You are viewing a plain text version of this content. The canonical link for it is here.
Posted to dev@parquet.apache.org by "Uwe L. Korn" <uw...@xhochy.com> on 2018/05/01 10:40:01 UTC

Re: What is the maximum run length in the RLE encoding?

Hello Tim,

taking a brief look at what we have in parquet-cpp (which is probably very similar to Impala), we would also have problems with runs that are longer than 2^31. While supporting arbitrary long runs might be a really cool feature, I think it will come at a cost that we would have to refactor a lot of code in the current RLE implementations and it may lead to subtle bugs. I would therefore add a maximum run length to the spec. If there is really a need for having longer runs, then someone needs to step up and make the changes to the spec and the implementations. As long as there is no great need, I don't think we should pay the cost of supporting it.

Uwe

On Mon, Apr 30, 2018, at 11:18 PM, Tim Armstrong wrote:
> I'm looking at Impala bug with decoding Parquet RLE with run lengths >=
> 2^31. The bug was found by fuzz testing rather than a realistic file. 
> I'm
> trying to determine whether the Parquet spec actually allows runs of 
> that
> length, but Encodings.md does not seem to specify any upper bound. It
> mentions ULEB128 encoding, but that can encode arbitrarily large 
> numbers.
> See
> https://github.com/apache/parquet-format/blob/master/Encodings.md#run-length-encoding--bit-packing-hybrid-rle--3
> 
> Is there a practical limit I can assume? Should we amend the Parquet spec
> to clarify this?
> 
> The Impala bug is https://issues.apache.org/jira/browse/IMPALA-6946 if
> anyone is curious.
> 
> Thanks,
> Tim

Re: What is the maximum run length in the RLE encoding?

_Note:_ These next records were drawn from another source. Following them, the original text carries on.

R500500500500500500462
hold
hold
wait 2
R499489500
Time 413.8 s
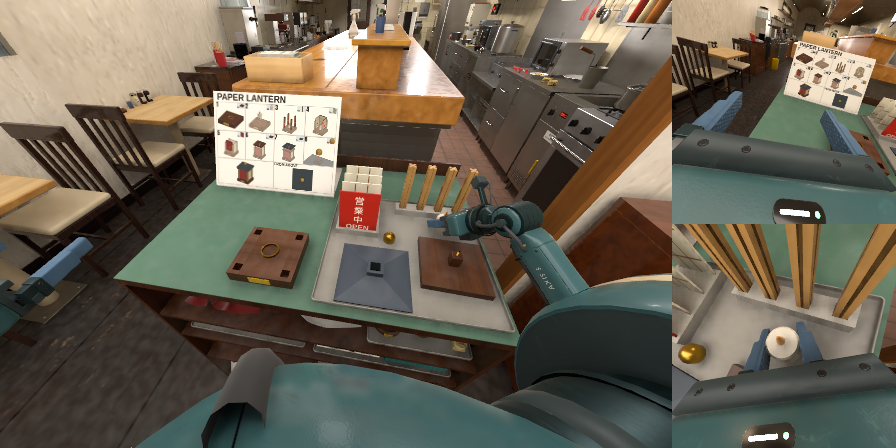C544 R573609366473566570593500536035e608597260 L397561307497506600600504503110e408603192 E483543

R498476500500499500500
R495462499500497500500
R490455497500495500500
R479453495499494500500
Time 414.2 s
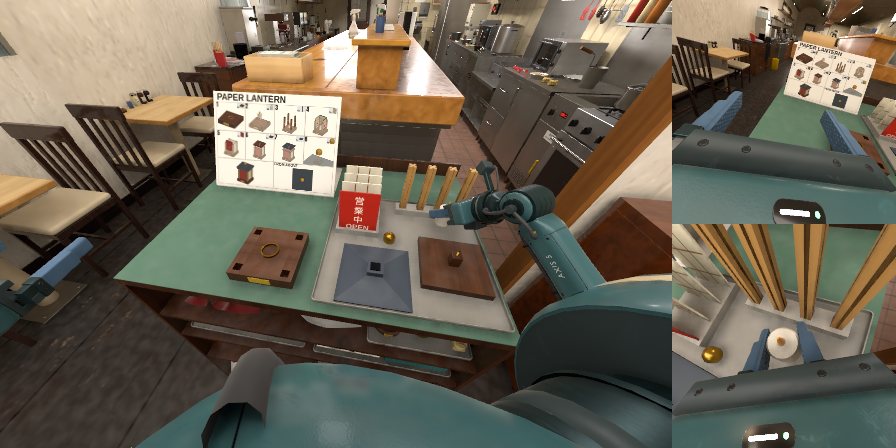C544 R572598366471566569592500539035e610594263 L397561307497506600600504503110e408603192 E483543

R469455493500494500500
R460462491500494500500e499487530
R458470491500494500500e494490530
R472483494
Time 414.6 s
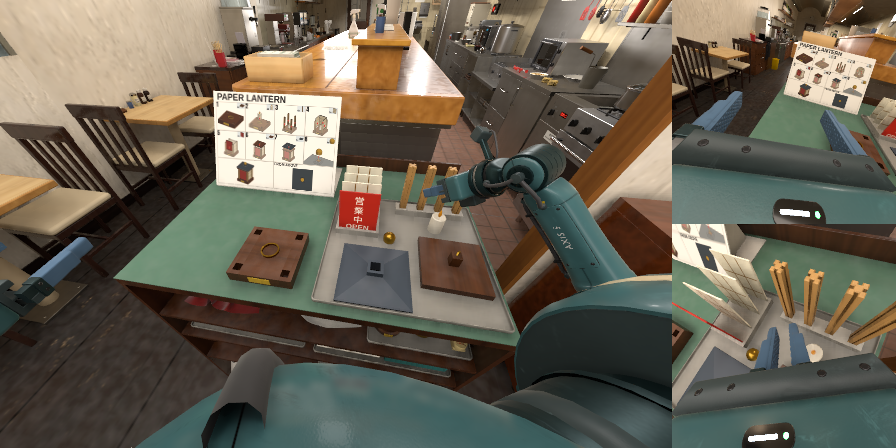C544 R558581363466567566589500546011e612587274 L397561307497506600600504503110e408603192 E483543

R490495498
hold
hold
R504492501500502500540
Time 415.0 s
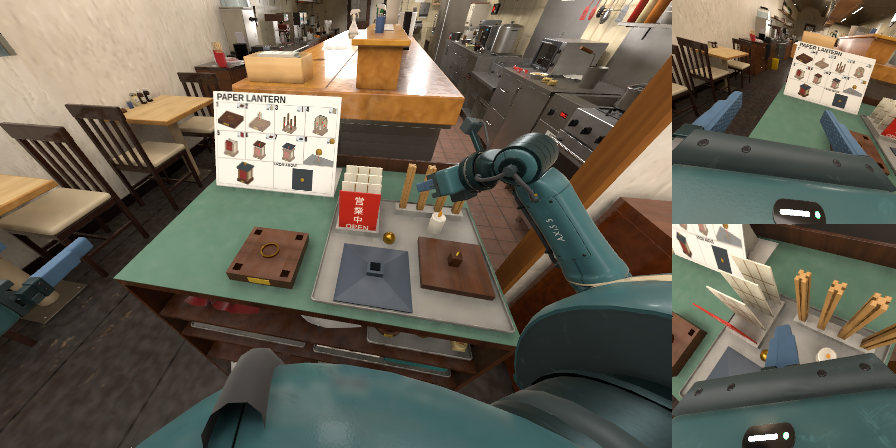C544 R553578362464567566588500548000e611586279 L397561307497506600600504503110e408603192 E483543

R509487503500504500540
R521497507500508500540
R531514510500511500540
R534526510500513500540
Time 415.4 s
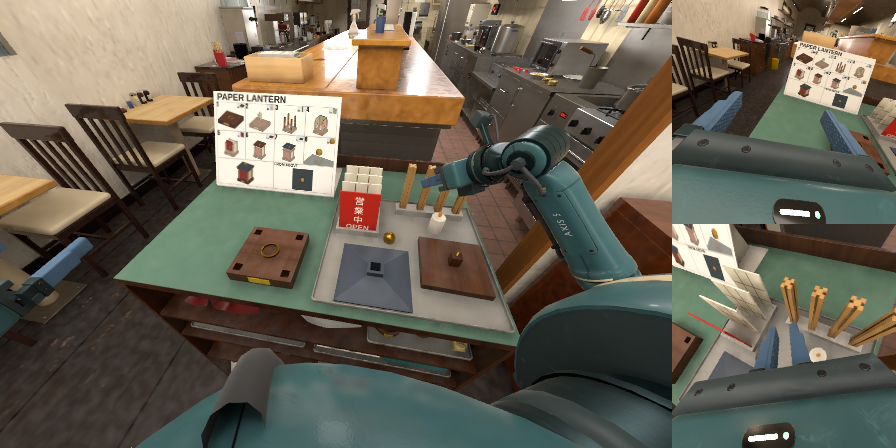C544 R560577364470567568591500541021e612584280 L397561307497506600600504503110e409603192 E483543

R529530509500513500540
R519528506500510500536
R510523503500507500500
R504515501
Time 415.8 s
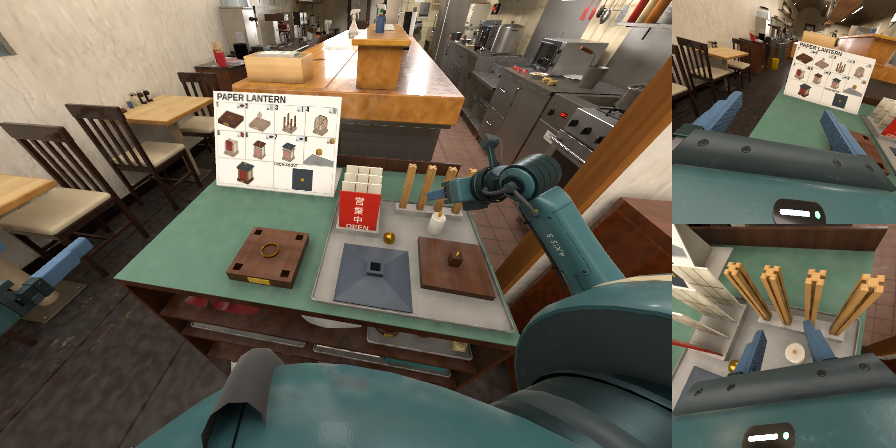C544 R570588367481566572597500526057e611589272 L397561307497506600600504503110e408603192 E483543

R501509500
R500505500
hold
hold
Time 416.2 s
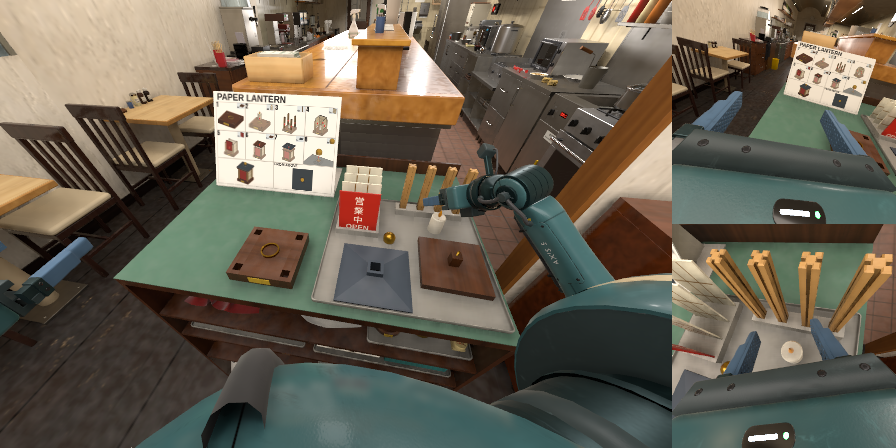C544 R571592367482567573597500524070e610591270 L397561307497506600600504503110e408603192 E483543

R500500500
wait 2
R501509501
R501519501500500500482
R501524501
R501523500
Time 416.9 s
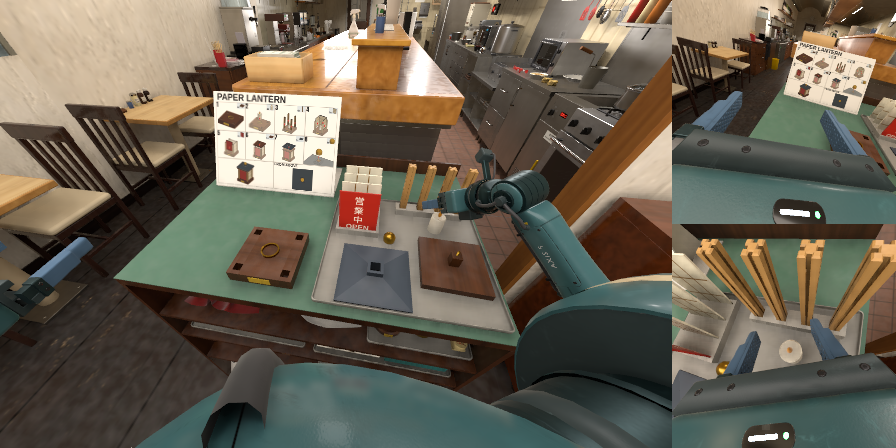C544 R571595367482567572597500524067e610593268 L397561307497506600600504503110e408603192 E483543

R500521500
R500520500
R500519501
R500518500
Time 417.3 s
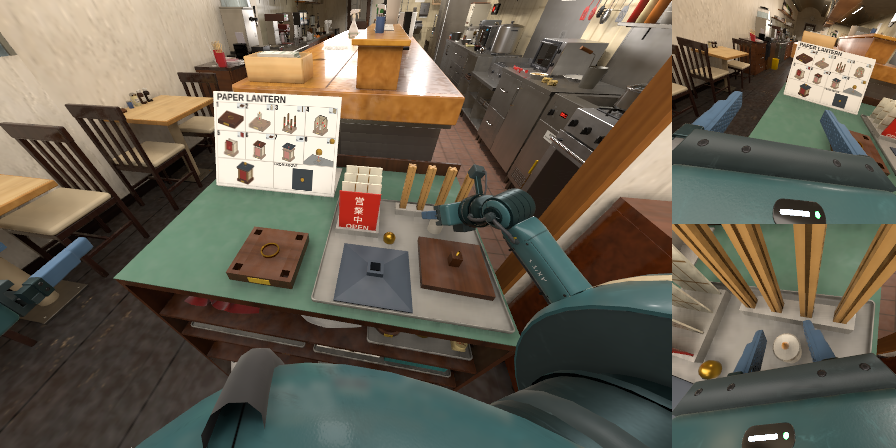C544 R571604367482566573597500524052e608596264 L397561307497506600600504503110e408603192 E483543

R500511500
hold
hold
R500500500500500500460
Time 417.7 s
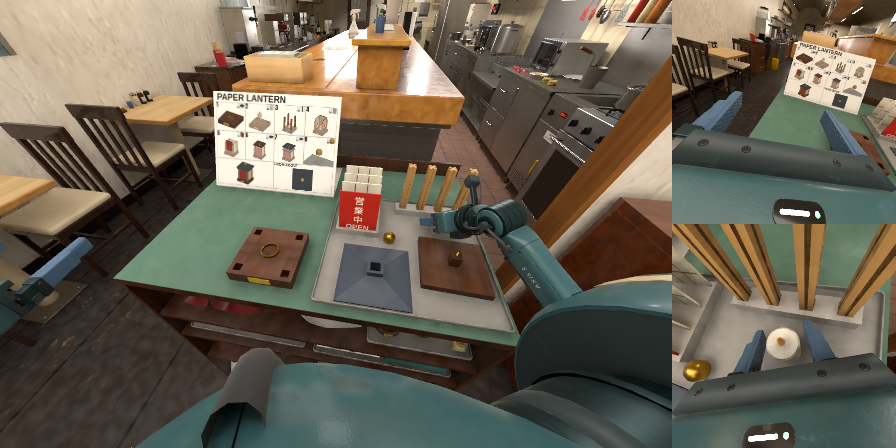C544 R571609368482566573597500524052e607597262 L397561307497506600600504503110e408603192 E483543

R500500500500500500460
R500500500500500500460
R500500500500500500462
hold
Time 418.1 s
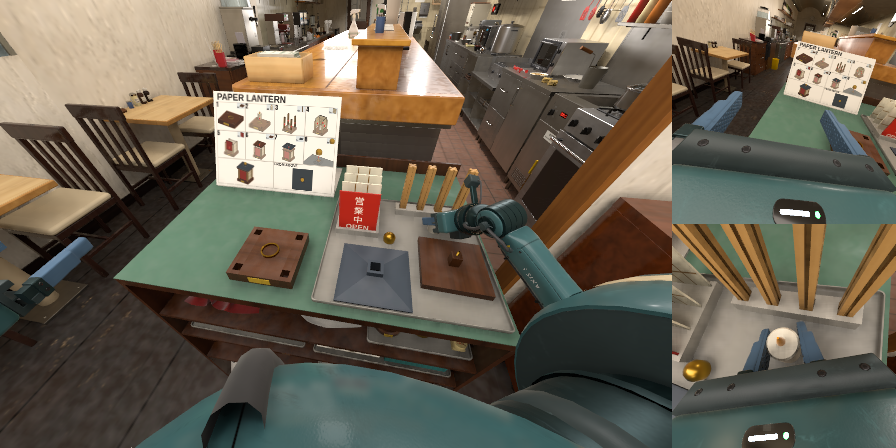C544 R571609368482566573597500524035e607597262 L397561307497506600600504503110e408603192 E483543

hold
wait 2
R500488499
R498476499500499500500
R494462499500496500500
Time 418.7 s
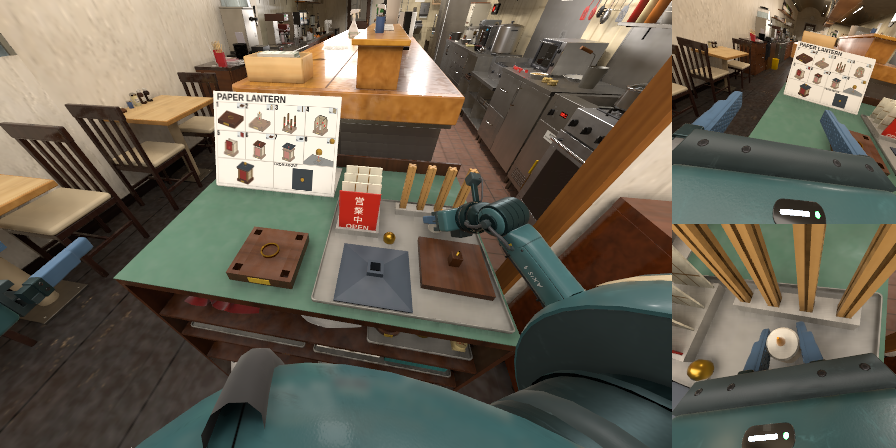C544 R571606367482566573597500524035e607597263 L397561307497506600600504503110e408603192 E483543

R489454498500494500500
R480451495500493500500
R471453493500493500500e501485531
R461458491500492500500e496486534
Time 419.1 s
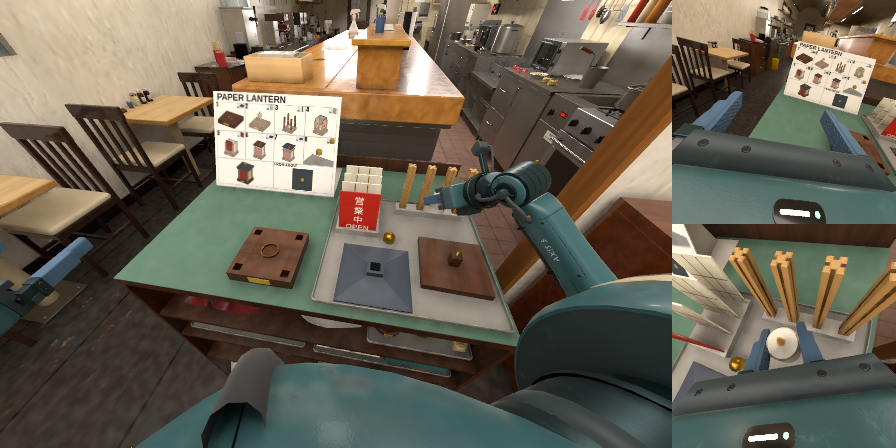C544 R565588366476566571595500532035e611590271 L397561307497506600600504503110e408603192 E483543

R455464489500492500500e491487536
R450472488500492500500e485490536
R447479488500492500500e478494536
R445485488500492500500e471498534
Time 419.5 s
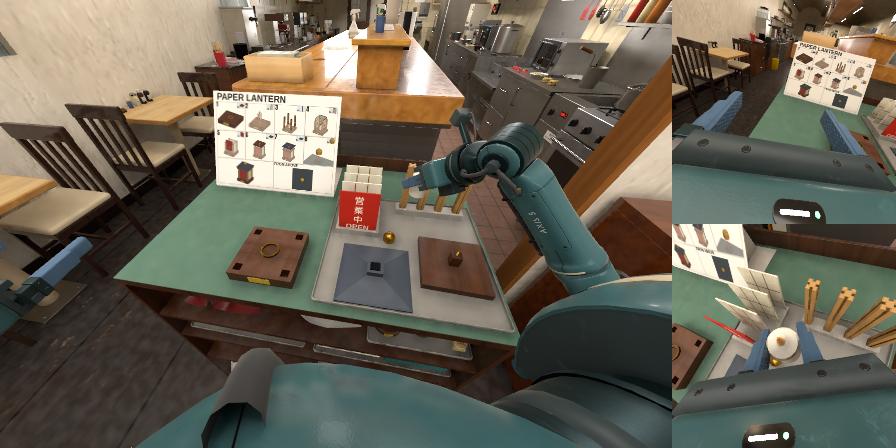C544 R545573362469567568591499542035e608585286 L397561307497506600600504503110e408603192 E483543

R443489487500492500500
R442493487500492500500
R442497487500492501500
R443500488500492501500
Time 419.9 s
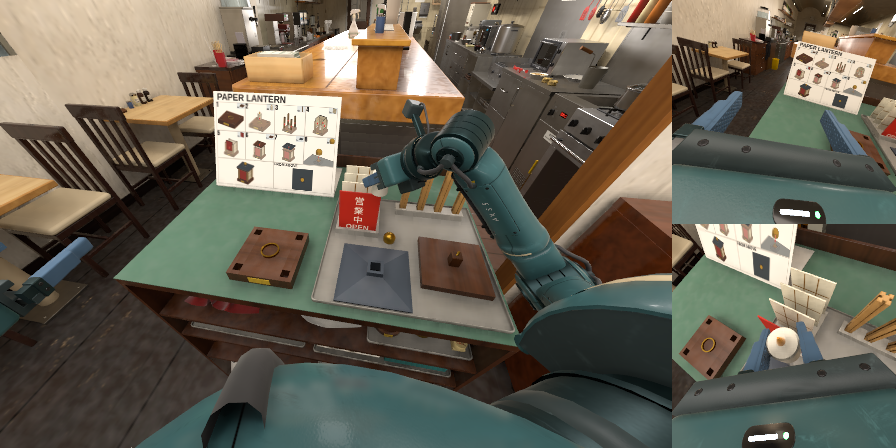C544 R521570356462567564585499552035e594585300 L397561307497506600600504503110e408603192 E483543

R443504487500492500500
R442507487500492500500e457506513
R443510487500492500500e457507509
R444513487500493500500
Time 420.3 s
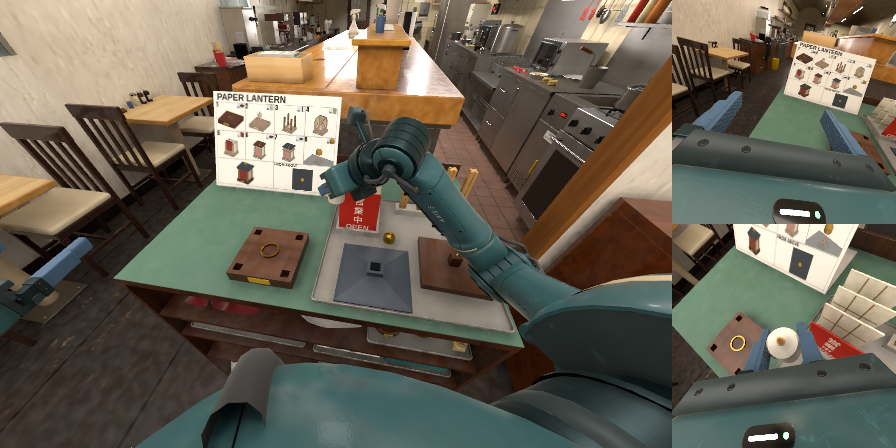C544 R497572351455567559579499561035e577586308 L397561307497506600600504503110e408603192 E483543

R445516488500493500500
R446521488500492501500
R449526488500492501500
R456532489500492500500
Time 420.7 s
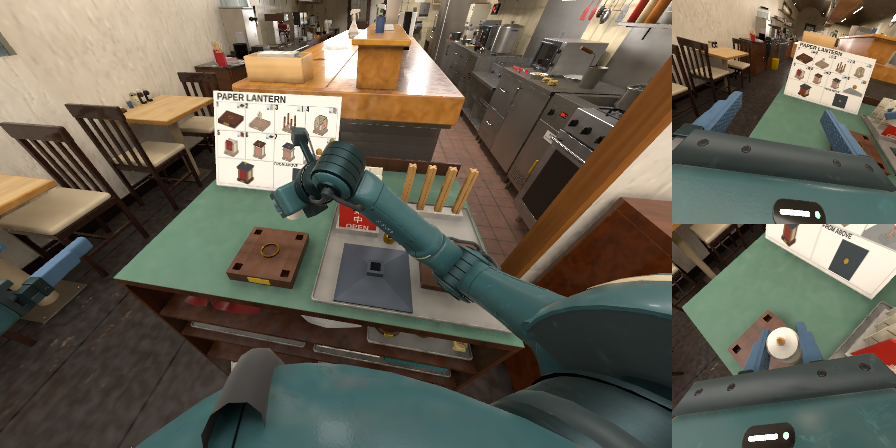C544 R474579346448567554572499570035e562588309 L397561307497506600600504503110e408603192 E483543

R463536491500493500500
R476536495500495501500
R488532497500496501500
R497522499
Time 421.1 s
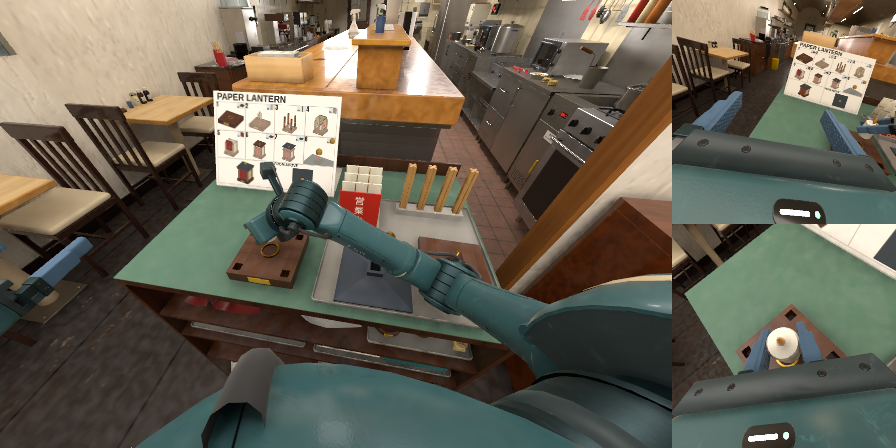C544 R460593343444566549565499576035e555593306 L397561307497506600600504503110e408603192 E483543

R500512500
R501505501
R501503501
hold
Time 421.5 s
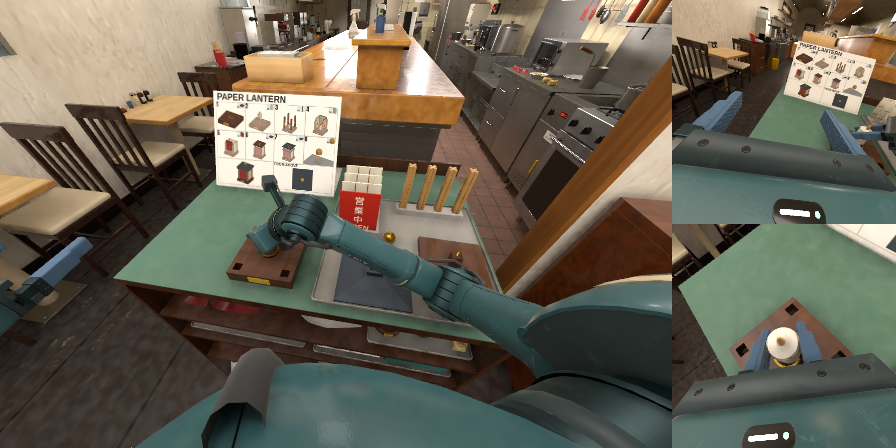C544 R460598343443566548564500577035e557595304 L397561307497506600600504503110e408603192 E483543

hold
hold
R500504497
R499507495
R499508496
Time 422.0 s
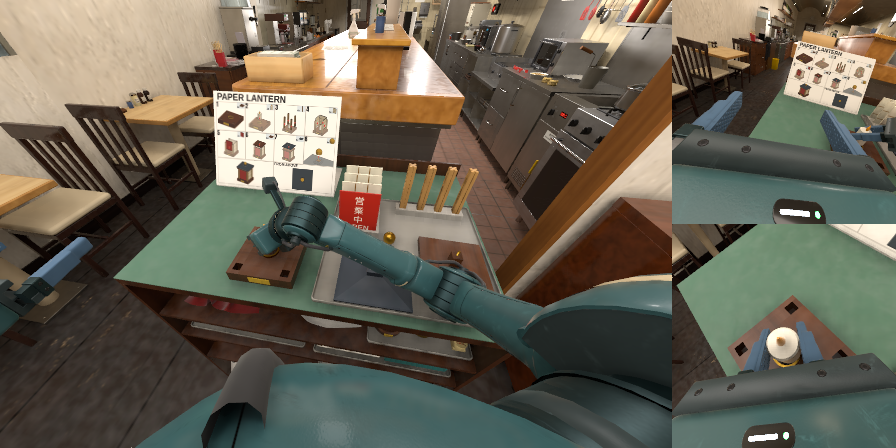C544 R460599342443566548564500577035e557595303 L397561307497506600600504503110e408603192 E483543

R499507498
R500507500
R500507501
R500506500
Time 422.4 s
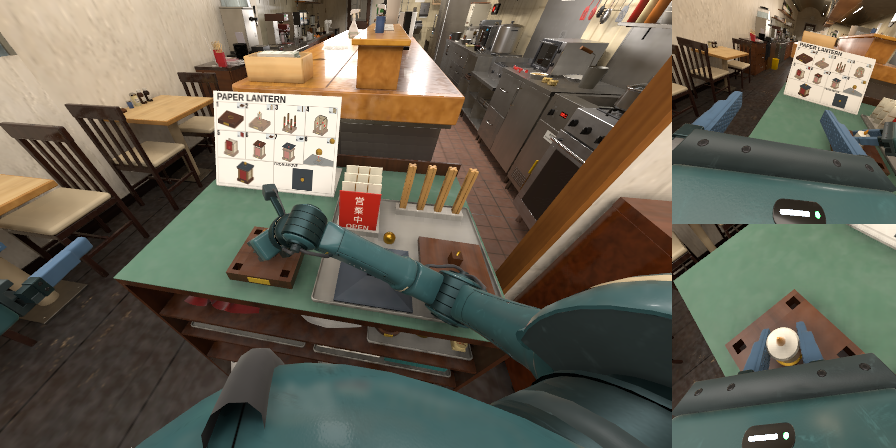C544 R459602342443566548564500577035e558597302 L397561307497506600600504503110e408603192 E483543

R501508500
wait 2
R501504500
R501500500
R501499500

Posted by Ryan Blue <rb...@netflix.com.INVALID>.
+1. I think it's rare to have 2 billion values in a single page, plus
encoding values too densely causes problems. 2^31-1 should work fine for a
maximum. Plus, it maintains forward-compatibility with older readers that
are expecting this to be an int.

rb

On Tue, May 1, 2018 at 11:36 AM, Tim Armstrong <ta...@cloudera.com>
wrote:

> I created https://issues.apache.org/jira/browse/PARQUET-1290. My proposal
> is that we retrospectively limit the run lengths to (2^31 - 1). That
> technically breaks backwards compatibility but it sounds like none of the
> major implementations could read or write such files anyway.
>
> We could alternatively make it more of a suggestion that a rule and say
> that it's a valid Parquet file, but implementations are not required to
> support longer run lengths.
>
> On Tue, May 1, 2018 at 10:08 AM, Ryan Blue <rb...@netflix.com.invalid>
> wrote:
>
>> It looks like there is no length check in the Parquet Java code:
>> https://github.com/apache/parquet-mr/blob/master/parquet-
>> column/src/main/java/org/apache/parquet/column/values/
>> rle/RunLengthBitPackingHybridEncoder.java#L242
>>
>> But, that uses `writeUnsignedVarInt`, which uses an int:
>> https://github.com/apache/parquet-mr/blob/master/parquet-
>> common/src/main/java/org/apache/parquet/bytes/BytesUtils.java#L219-L225
>>
>> The run length is tracked as an int, so Java would also have a problem if
>> the int is 2^31 or greater. An overflow is possible when incrementing or
>> when shifting to add the type bit (RLE or bit-packed). Looks like we have
>> an effective max of 2^31-1.
>>
>> rb
>>
>> On Tue, May 1, 2018 at 3:40 AM, Uwe L. Korn <uw...@xhochy.com> wrote:
>>
>> > Hello Tim,
>> >
>> > taking a brief look at what we have in parquet-cpp (which is probably
>> very
>> > similar to Impala), we would also have problems with runs that are
>> longer
>> > than 2^31. While supporting arbitrary long runs might be a really cool
>> > feature, I think it will come at a cost that we would have to refactor a
>> > lot of code in the current RLE implementations and it may lead to subtle
>> > bugs. I would therefore add a maximum run length to the spec. If there
>> is
>> > really a need for having longer runs, then someone needs to step up and
>> > make the changes to the spec and the implementations. As long as there
>> is
>> > no great need, I don't think we should pay the cost of supporting it.
>> >
>> > Uwe
>> >
>> > On Mon, Apr 30, 2018, at 11:18 PM, Tim Armstrong wrote:
>> > > I'm looking at Impala bug with decoding Parquet RLE with run lengths
>> >=
>> > > 2^31. The bug was found by fuzz testing rather than a realistic file.
>> > > I'm
>> > > trying to determine whether the Parquet spec actually allows runs of
>> > > that
>> > > length, but Encodings.md does not seem to specify any upper bound. It
>> > > mentions ULEB128 encoding, but that can encode arbitrarily large
>> > > numbers.
>> > > See
>> > > https://github.com/apache/parquet-format/blob/master/
>> > Encodings.md#run-length-encoding--bit-packing-hybrid-rle--3
>> > >
>> > > Is there a practical limit I can assume? Should we amend the Parquet
>> spec
>> > > to clarify this?
>> > >
>> > > The Impala bug is https://issues.apache.org/jira/browse/IMPALA-6946
>> if
>> > > anyone is curious.
>> > >
>> > > Thanks,
>> > > Tim
>> >
>>
>>
>>
>> --
>> Ryan Blue
>> Software Engineer
>> Netflix
>>
>
>


-- 
Ryan Blue
Software Engineer
Netflix

Re: What is the maximum run length in the RLE encoding?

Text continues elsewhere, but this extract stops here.